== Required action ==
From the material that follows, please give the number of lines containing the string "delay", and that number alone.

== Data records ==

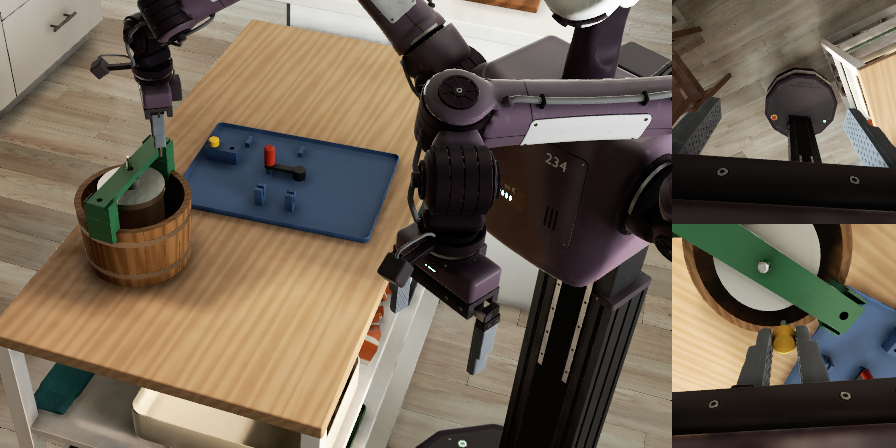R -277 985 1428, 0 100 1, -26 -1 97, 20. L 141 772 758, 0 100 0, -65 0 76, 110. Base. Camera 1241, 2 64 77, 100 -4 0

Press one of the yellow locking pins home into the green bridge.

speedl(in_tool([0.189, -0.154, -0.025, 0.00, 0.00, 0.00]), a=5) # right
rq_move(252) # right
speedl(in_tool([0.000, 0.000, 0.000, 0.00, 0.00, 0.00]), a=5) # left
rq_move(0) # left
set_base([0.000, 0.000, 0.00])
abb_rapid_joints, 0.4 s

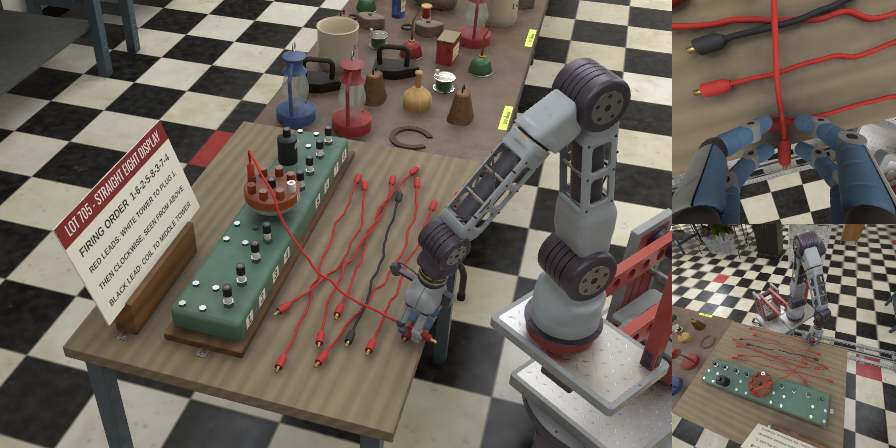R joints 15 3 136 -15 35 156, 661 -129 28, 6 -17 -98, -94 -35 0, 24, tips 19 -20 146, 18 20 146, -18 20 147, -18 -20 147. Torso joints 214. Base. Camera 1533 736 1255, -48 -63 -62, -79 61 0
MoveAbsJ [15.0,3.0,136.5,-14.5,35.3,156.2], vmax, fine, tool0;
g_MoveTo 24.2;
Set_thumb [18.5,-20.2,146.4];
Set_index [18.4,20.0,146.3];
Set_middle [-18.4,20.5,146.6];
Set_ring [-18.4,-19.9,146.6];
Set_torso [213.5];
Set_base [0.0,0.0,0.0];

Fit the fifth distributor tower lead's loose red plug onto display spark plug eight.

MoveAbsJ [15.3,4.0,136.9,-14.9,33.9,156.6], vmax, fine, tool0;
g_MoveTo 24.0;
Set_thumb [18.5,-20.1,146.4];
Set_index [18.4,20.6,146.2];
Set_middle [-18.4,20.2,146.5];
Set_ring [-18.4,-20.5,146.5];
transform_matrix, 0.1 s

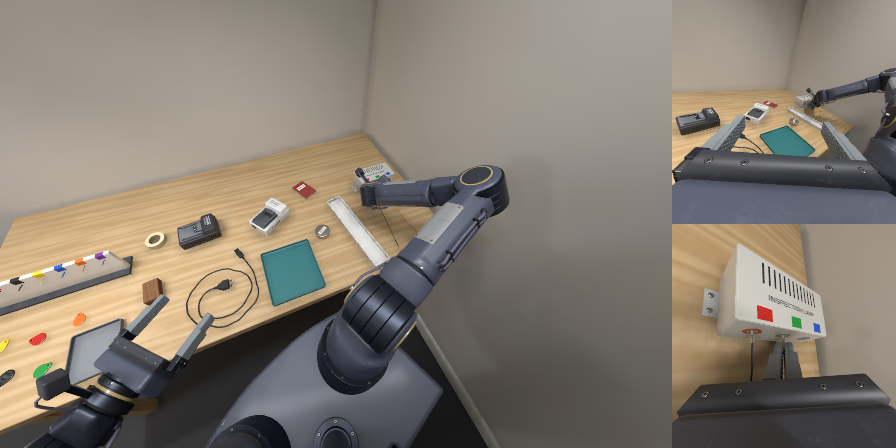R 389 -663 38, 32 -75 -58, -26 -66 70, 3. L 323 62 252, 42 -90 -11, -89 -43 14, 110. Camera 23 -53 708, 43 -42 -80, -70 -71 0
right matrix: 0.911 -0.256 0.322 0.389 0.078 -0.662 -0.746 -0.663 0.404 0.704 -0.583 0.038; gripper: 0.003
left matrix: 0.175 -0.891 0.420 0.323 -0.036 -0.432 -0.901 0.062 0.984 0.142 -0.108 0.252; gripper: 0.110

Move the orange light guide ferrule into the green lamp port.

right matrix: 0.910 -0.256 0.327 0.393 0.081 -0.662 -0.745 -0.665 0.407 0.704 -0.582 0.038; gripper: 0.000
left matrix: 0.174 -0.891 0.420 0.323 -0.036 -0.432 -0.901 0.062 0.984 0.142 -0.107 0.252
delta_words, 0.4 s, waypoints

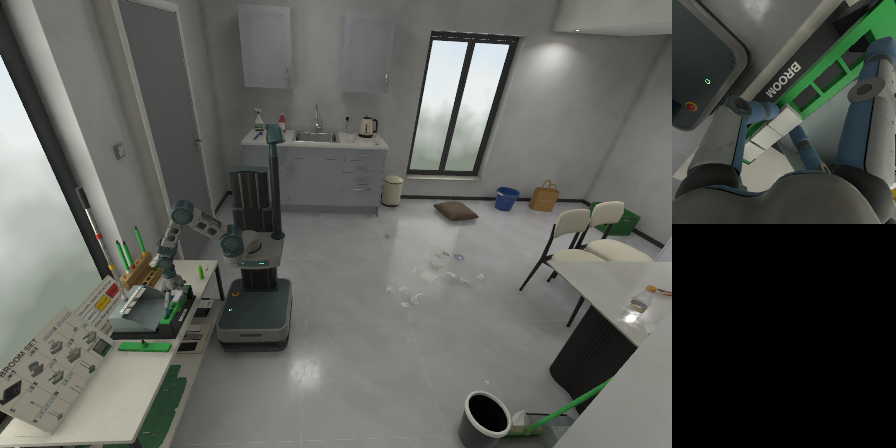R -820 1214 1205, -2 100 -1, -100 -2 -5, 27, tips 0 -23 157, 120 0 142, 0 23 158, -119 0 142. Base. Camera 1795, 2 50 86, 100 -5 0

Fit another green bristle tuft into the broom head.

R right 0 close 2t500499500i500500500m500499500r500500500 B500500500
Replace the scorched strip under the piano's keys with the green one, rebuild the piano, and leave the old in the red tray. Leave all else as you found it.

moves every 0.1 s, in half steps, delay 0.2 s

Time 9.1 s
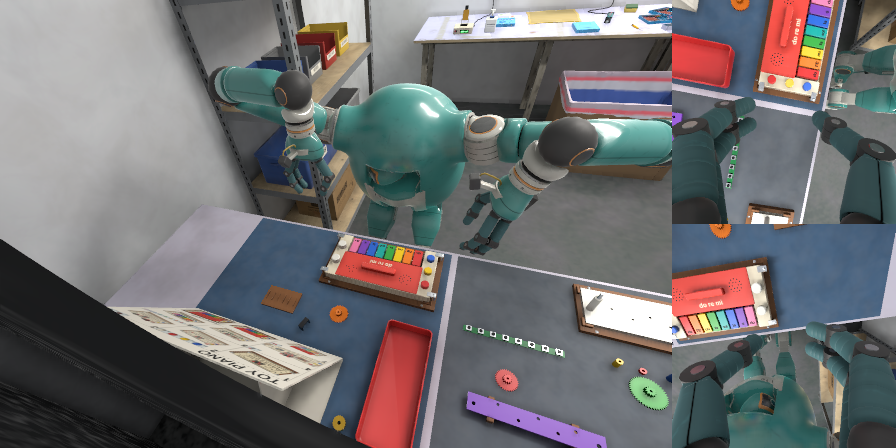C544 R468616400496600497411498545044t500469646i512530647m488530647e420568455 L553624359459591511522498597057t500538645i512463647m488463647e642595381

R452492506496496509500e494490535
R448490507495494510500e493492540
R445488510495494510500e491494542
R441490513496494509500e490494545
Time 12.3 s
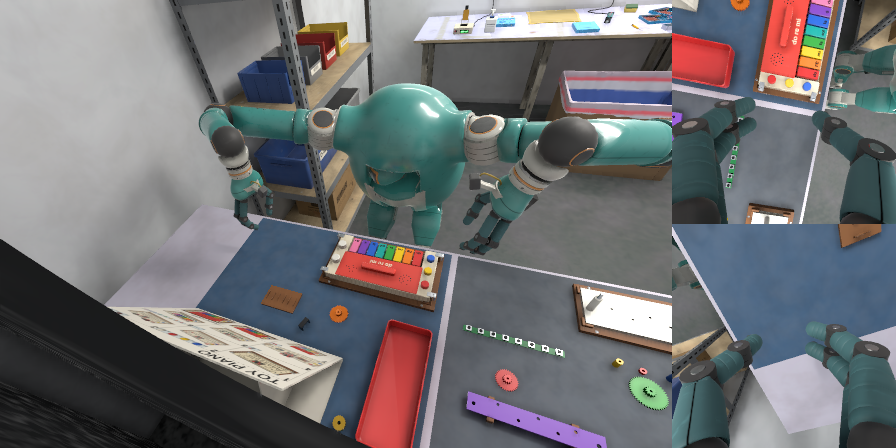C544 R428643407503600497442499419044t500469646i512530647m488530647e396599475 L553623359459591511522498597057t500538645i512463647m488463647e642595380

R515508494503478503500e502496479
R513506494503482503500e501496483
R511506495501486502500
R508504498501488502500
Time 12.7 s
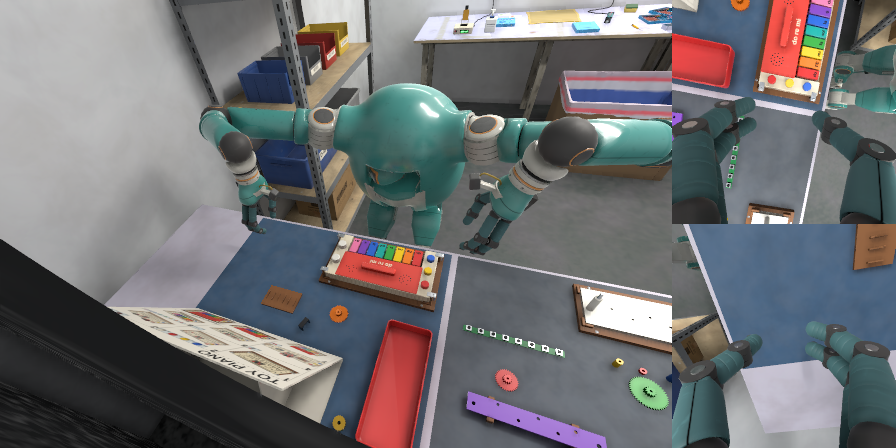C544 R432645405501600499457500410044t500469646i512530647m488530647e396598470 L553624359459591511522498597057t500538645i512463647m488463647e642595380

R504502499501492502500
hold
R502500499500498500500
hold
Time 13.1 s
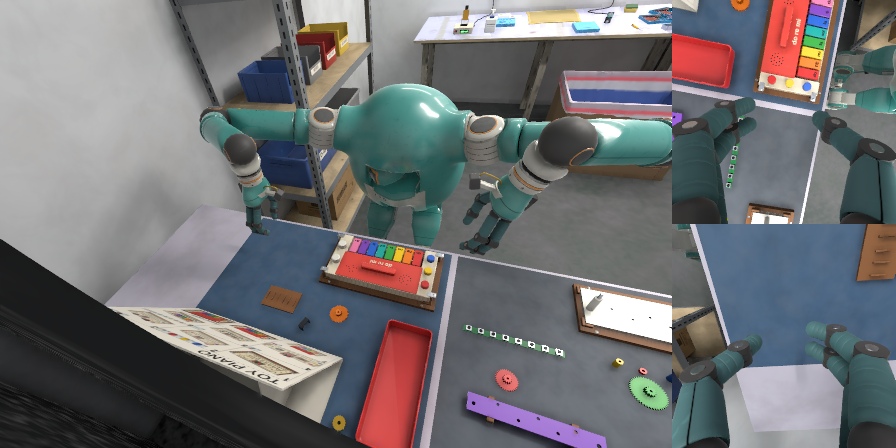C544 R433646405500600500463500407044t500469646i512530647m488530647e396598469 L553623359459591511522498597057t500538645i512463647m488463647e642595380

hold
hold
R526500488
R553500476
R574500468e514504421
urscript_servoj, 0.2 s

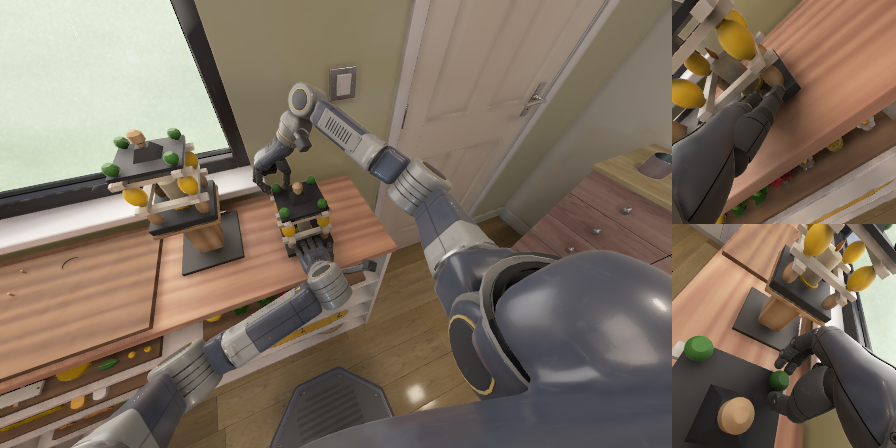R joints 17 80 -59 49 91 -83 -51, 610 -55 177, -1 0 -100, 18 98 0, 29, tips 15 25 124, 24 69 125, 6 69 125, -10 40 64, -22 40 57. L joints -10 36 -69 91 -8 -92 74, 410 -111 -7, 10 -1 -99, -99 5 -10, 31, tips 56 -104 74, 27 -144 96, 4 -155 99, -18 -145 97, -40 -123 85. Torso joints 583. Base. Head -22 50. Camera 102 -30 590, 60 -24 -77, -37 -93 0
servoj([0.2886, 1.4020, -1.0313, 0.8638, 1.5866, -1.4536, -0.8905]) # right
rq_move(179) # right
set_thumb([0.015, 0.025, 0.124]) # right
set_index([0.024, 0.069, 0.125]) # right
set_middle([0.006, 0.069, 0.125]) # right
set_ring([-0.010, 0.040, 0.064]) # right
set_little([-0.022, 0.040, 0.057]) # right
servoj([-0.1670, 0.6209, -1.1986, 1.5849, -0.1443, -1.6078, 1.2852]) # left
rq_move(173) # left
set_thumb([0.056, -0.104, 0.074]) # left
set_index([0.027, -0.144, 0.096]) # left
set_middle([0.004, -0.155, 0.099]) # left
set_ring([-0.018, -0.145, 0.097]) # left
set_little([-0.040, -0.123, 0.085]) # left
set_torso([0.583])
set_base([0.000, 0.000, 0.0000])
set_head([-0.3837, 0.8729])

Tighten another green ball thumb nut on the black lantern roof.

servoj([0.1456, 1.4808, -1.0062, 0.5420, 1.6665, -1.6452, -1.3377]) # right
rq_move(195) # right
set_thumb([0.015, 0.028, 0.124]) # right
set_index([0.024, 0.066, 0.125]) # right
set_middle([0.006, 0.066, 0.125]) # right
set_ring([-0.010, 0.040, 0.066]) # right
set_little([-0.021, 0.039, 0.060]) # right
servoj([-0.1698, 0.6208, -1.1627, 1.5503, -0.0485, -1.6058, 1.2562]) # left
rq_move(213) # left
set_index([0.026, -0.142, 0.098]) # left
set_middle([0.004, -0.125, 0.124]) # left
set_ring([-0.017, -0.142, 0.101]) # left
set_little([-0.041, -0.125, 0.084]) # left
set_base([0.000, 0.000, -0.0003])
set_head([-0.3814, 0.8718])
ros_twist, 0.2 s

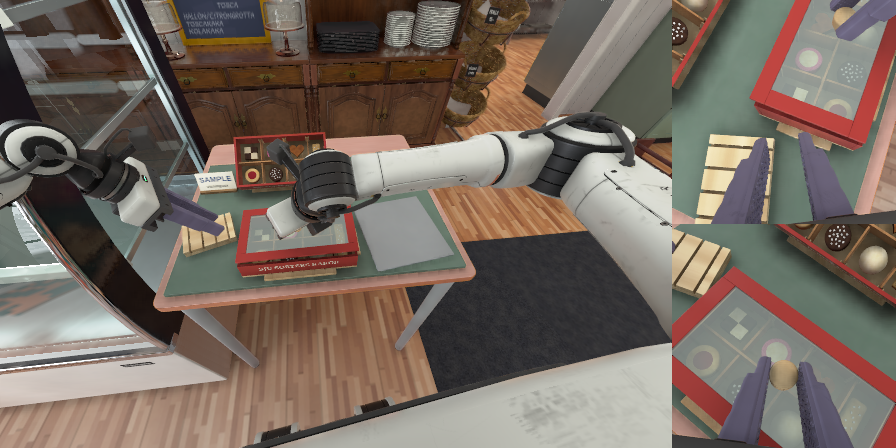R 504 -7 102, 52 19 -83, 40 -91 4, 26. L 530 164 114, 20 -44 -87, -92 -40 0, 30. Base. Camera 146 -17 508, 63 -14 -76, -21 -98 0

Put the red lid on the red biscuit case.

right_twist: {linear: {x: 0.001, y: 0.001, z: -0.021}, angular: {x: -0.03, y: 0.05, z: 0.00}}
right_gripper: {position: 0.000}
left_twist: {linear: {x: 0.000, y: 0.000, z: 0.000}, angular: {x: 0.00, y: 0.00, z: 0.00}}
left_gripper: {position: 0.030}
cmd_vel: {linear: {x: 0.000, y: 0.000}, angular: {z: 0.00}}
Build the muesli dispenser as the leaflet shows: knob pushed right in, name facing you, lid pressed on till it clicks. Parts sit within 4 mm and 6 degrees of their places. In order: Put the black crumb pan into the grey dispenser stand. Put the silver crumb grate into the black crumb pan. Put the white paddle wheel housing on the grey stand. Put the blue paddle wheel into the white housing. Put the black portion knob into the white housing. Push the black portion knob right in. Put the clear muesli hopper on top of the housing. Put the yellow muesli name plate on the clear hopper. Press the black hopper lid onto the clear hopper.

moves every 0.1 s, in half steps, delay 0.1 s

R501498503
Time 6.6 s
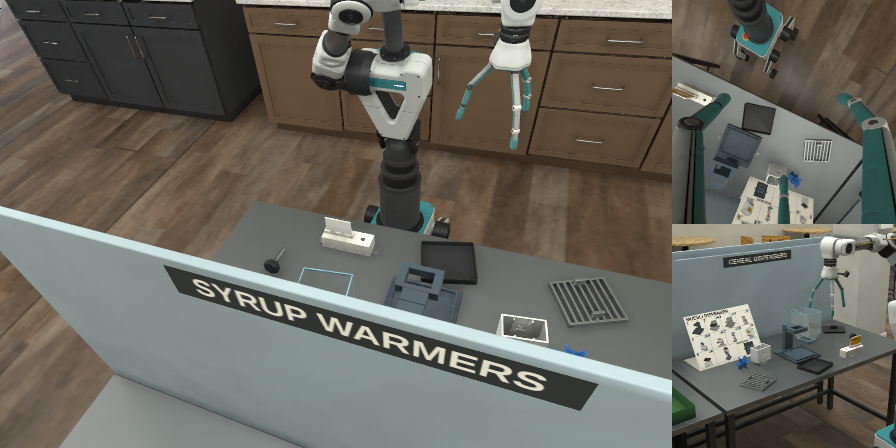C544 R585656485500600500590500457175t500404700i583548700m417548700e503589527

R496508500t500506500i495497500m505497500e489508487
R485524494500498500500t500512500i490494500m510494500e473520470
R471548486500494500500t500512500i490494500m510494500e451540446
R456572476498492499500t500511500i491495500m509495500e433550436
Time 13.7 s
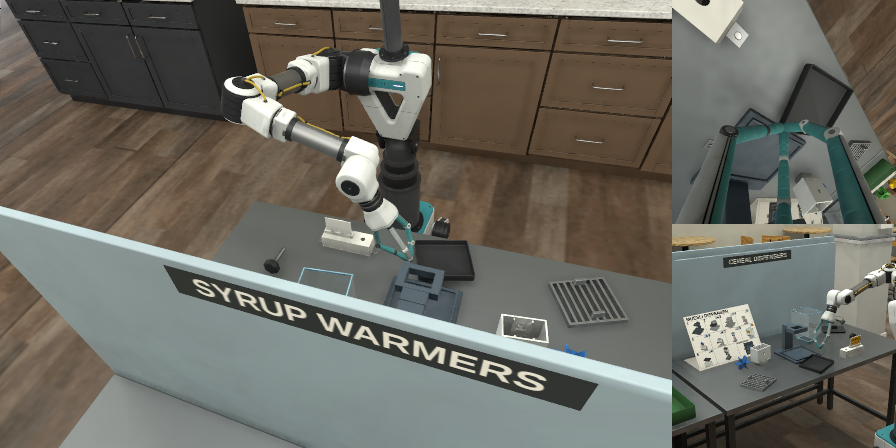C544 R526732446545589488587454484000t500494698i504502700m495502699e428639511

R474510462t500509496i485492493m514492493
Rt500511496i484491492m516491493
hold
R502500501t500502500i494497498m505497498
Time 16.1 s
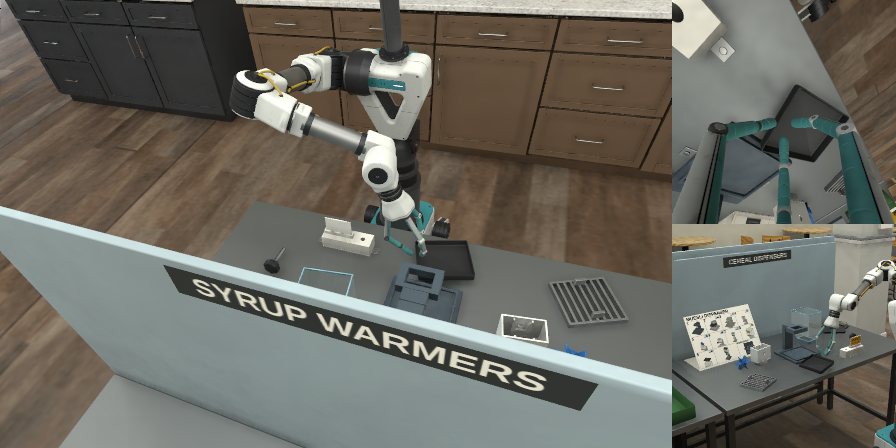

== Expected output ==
2